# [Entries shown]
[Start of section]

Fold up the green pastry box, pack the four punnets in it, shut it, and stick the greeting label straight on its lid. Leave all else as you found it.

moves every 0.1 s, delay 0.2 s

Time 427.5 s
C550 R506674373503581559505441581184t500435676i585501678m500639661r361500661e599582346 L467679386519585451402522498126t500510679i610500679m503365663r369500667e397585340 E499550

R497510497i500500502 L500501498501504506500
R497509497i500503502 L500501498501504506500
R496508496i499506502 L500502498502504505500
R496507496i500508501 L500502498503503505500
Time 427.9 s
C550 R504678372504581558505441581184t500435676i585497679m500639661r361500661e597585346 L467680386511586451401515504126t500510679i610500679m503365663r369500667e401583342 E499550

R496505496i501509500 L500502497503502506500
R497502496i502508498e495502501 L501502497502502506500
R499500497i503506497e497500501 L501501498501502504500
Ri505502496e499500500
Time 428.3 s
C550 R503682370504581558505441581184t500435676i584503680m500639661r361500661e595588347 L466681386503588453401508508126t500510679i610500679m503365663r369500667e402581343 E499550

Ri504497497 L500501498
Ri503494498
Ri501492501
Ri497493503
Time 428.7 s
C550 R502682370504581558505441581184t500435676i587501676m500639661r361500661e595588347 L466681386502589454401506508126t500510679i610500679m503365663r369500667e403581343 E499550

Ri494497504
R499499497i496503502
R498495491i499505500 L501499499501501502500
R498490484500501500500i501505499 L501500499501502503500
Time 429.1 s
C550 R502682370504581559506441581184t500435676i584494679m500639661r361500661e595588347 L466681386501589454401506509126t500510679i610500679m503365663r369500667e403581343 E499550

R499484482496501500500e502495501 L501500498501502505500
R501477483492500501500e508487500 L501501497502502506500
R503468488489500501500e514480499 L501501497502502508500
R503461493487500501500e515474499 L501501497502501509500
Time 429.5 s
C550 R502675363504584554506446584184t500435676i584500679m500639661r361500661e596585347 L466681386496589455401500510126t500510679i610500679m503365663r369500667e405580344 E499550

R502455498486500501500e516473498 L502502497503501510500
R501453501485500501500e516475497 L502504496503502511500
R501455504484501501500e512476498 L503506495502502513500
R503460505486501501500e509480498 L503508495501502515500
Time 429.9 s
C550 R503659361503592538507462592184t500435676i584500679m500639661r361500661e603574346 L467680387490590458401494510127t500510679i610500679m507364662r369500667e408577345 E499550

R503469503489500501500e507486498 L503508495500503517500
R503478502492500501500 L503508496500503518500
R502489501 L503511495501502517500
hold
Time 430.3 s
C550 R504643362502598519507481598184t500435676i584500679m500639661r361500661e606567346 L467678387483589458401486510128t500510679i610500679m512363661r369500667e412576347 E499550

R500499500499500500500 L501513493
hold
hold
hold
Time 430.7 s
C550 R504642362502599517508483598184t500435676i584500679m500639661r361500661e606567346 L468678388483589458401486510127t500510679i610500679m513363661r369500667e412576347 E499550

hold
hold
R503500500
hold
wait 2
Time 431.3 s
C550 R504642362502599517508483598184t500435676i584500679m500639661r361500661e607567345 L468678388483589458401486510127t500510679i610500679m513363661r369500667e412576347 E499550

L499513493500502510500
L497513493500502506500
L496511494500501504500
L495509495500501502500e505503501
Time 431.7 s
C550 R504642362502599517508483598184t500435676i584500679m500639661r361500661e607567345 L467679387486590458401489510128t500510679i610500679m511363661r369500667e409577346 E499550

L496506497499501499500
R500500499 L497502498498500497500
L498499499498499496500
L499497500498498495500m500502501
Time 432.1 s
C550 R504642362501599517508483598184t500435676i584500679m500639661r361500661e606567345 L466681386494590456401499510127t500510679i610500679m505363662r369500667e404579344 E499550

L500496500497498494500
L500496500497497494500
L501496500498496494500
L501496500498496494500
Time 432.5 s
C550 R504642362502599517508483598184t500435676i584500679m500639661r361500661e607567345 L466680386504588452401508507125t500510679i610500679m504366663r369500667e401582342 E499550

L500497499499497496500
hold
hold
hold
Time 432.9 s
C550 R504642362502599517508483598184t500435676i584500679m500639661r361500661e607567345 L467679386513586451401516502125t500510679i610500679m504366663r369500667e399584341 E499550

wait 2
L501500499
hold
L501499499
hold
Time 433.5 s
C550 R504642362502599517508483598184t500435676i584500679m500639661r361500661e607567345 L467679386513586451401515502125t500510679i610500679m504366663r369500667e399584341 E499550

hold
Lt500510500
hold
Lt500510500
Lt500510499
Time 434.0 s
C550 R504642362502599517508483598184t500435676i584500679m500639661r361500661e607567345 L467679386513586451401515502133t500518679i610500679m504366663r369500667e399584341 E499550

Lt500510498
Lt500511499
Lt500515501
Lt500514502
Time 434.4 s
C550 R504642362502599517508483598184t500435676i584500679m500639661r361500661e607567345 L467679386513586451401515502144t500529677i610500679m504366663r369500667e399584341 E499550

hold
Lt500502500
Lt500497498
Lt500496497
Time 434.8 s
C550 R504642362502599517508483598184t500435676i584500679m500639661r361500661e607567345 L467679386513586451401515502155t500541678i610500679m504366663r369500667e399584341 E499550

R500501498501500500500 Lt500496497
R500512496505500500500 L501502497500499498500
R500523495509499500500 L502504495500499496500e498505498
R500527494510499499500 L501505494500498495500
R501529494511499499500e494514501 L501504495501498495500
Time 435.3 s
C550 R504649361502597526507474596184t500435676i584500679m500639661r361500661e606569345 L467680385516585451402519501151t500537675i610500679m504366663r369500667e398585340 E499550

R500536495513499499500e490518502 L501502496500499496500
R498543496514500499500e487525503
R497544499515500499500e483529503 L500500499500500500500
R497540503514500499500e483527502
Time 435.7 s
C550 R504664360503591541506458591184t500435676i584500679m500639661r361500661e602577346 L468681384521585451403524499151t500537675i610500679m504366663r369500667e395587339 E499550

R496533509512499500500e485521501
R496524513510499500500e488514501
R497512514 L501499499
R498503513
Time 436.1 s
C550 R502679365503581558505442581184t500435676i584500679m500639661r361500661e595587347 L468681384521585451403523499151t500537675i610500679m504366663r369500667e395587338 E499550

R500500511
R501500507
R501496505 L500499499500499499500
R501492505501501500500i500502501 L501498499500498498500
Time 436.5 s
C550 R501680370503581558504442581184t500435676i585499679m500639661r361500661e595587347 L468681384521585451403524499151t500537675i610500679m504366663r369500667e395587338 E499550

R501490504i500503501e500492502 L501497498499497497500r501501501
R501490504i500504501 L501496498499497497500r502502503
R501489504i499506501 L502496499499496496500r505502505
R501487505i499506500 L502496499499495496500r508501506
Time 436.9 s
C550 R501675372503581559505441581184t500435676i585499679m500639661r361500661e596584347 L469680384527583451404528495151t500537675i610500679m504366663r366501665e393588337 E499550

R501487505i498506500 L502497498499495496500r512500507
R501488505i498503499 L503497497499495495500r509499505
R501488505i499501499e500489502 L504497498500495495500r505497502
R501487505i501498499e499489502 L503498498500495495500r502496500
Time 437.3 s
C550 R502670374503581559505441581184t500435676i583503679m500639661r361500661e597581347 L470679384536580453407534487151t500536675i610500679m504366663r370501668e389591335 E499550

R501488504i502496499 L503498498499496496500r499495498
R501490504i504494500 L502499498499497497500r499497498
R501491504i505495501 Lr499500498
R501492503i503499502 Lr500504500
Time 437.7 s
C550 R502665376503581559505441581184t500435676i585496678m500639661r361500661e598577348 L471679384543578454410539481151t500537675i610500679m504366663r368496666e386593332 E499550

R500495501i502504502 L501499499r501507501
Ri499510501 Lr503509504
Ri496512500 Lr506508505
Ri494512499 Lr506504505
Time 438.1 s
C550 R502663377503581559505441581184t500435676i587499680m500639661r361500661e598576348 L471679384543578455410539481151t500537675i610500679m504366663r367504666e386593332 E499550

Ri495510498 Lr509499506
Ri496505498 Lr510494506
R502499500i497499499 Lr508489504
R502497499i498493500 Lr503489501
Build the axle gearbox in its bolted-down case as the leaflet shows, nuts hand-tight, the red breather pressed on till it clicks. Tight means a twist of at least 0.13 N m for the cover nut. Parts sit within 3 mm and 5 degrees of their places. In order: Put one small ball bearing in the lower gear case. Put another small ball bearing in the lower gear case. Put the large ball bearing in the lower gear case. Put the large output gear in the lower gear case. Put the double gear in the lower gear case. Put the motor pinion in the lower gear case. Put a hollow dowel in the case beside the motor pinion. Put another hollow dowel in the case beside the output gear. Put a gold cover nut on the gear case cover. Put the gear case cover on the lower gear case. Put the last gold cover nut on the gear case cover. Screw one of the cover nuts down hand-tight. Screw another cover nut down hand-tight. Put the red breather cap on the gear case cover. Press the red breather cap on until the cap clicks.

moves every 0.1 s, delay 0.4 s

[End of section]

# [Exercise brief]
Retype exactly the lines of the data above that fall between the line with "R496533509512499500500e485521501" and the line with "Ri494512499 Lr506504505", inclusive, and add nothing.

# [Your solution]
R496533509512499500500e485521501
R496524513510499500500e488514501
R497512514 L501499499
R498503513
Time 436.1 s
C550 R502679365503581558505442581184t500435676i584500679m500639661r361500661e595587347 L468681384521585451403523499151t500537675i610500679m504366663r369500667e395587338 E499550

R500500511
R501500507
R501496505 L500499499500499499500
R501492505501501500500i500502501 L501498499500498498500
Time 436.5 s
C550 R501680370503581558504442581184t500435676i585499679m500639661r361500661e595587347 L468681384521585451403524499151t500537675i610500679m504366663r369500667e395587338 E499550

R501490504i500503501e500492502 L501497498499497497500r501501501
R501490504i500504501 L501496498499497497500r502502503
R501489504i499506501 L502496499499496496500r505502505
R501487505i499506500 L502496499499495496500r508501506
Time 436.9 s
C550 R501675372503581559505441581184t500435676i585499679m500639661r361500661e596584347 L469680384527583451404528495151t500537675i610500679m504366663r366501665e393588337 E499550

R501487505i498506500 L502497498499495496500r512500507
R501488505i498503499 L503497497499495495500r509499505
R501488505i499501499e500489502 L504497498500495495500r505497502
R501487505i501498499e499489502 L503498498500495495500r502496500
Time 437.3 s
C550 R502670374503581559505441581184t500435676i583503679m500639661r361500661e597581347 L470679384536580453407534487151t500536675i610500679m504366663r370501668e389591335 E499550

R501488504i502496499 L503498498499496496500r499495498
R501490504i504494500 L502499498499497497500r499497498
R501491504i505495501 Lr499500498
R501492503i503499502 Lr500504500
Time 437.7 s
C550 R502665376503581559505441581184t500435676i585496678m500639661r361500661e598577348 L471679384543578454410539481151t500537675i610500679m504366663r368496666e386593332 E499550

R500495501i502504502 L501499499r501507501
Ri499510501 Lr503509504
Ri496512500 Lr506508505
Ri494512499 Lr506504505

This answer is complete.